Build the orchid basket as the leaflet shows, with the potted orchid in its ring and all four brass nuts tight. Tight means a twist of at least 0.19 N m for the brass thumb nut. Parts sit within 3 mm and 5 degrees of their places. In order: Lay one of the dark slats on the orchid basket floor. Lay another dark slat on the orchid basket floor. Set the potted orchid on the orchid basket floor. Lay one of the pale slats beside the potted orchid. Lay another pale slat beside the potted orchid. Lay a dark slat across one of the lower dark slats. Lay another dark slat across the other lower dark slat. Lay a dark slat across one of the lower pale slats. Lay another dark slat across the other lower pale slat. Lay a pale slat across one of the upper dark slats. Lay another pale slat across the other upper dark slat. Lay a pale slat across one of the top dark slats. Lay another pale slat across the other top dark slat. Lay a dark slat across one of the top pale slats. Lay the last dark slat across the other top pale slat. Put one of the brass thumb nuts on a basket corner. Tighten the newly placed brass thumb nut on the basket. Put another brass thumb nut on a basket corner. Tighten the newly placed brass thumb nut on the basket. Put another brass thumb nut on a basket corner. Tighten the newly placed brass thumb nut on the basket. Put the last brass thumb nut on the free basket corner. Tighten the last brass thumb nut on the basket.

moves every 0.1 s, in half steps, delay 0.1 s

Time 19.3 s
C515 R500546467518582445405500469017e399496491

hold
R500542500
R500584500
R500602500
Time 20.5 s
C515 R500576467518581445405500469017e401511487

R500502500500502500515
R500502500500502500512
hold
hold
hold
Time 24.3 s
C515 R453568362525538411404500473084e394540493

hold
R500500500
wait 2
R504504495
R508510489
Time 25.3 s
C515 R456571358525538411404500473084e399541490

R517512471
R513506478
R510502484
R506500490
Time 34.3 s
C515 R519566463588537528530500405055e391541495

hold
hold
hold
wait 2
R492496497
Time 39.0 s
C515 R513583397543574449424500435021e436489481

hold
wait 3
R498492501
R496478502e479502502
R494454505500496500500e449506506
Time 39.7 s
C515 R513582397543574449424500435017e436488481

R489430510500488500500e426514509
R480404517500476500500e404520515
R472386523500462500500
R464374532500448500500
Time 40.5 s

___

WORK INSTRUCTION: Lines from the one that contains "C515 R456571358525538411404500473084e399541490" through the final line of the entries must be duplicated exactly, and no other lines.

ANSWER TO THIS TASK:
C515 R456571358525538411404500473084e399541490

R517512471
R513506478
R510502484
R506500490
Time 34.3 s
C515 R519566463588537528530500405055e391541495

hold
hold
hold
wait 2
R492496497
Time 39.0 s
C515 R513583397543574449424500435021e436489481

hold
wait 3
R498492501
R496478502e479502502
R494454505500496500500e449506506
Time 39.7 s
C515 R513582397543574449424500435017e436488481

R489430510500488500500e426514509
R480404517500476500500e404520515
R472386523500462500500
R464374532500448500500
Time 40.5 s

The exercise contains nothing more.